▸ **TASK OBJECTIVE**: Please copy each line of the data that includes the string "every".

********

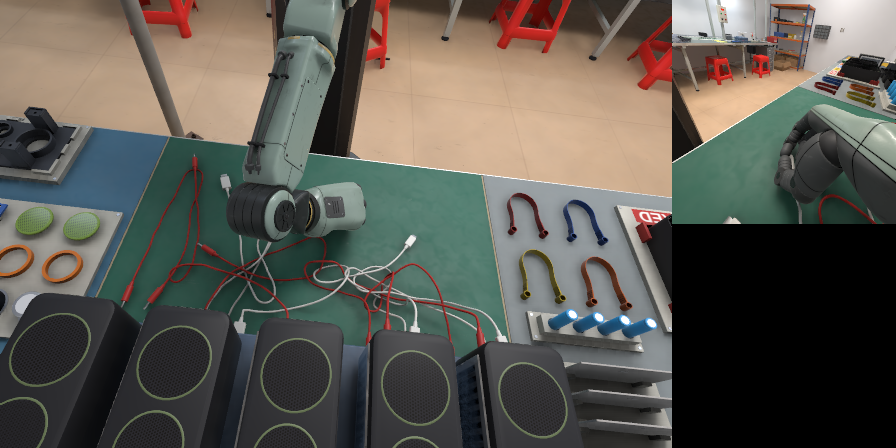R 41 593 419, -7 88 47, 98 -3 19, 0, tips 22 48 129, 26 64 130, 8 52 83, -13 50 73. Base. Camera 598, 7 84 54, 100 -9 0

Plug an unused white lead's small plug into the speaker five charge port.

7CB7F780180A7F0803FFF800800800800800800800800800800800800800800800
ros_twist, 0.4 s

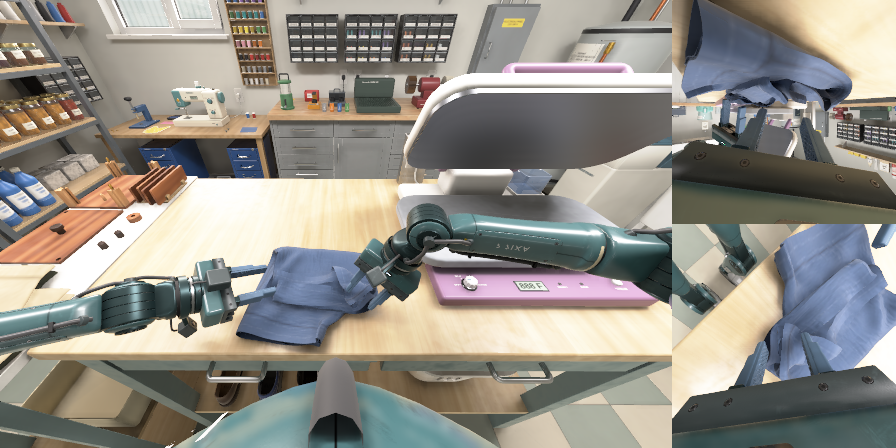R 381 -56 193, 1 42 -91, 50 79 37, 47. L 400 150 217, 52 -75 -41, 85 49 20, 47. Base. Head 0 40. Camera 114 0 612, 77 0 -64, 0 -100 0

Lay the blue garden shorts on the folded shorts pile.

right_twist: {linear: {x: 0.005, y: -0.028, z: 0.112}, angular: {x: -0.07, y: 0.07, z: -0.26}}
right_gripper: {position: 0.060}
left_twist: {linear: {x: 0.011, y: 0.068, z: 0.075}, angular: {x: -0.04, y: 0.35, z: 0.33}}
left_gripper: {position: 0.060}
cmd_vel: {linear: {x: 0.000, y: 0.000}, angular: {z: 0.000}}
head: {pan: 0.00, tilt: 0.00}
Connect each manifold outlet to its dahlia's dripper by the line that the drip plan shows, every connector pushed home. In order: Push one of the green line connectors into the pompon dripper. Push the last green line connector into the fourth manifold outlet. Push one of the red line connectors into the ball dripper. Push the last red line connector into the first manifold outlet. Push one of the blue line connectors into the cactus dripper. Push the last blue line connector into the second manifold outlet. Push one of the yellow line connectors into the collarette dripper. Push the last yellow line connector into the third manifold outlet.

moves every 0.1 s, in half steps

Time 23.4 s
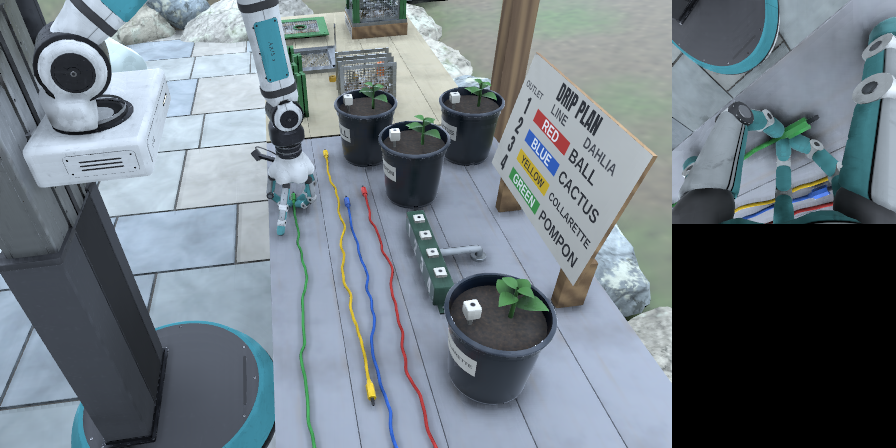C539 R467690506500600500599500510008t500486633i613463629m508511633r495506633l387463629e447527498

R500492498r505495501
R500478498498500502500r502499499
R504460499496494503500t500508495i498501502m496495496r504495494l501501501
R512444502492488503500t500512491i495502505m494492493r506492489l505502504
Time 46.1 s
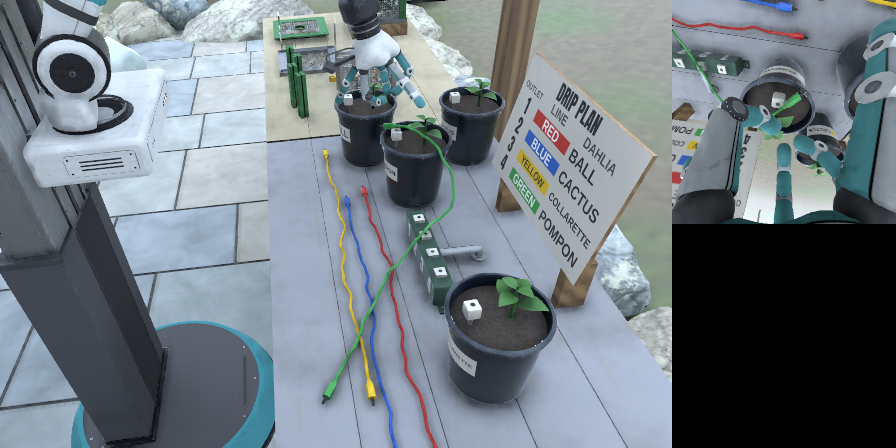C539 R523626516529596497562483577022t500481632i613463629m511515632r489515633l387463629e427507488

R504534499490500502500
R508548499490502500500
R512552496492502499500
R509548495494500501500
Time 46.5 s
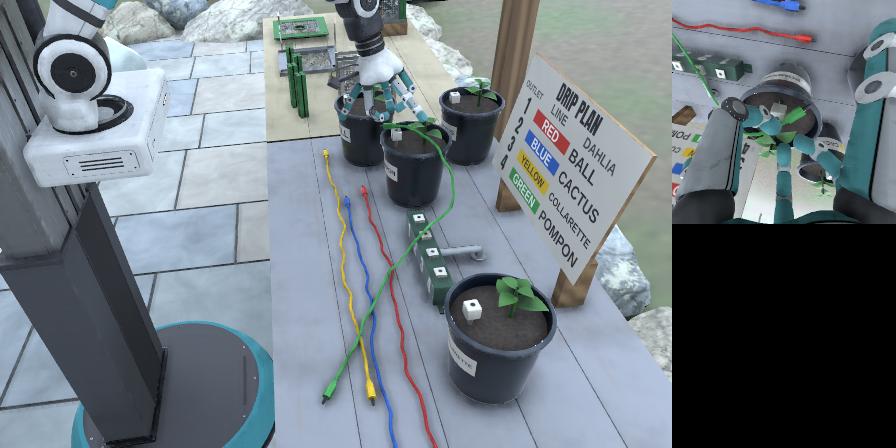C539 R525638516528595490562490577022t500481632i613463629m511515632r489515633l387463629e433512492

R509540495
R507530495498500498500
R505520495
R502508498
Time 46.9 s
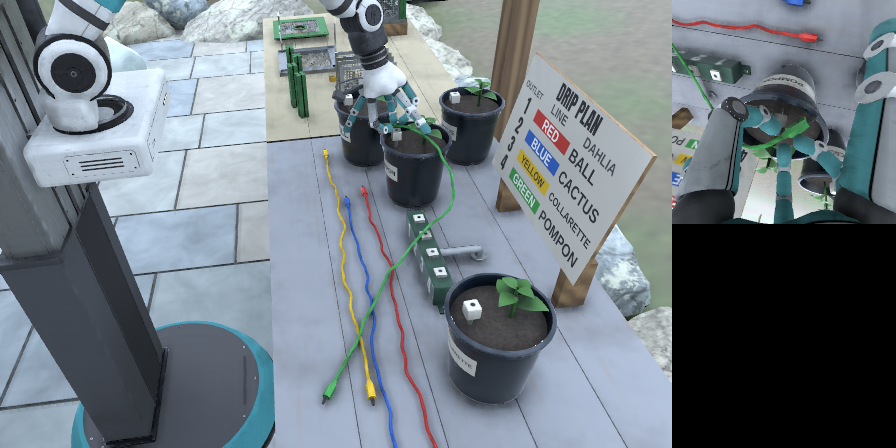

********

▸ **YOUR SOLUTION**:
Connect each manifold outlet to its dahlia's dripper by the line that the drip plan shows, every connector pushed home. In order: Push one of the green line connectors into the pompon dripper. Push the last green line connector into the fourth manifold outlet. Push one of the red line connectors into the ball dripper. Push the last red line connector into the first manifold outlet. Push one of the blue line connectors into the cactus dripper. Push the last blue line connector into the second manifold outlet. Push one of the yellow line connectors into the collarette dripper. Push the last yellow line connector into the third manifold outlet.
moves every 0.1 s, in half steps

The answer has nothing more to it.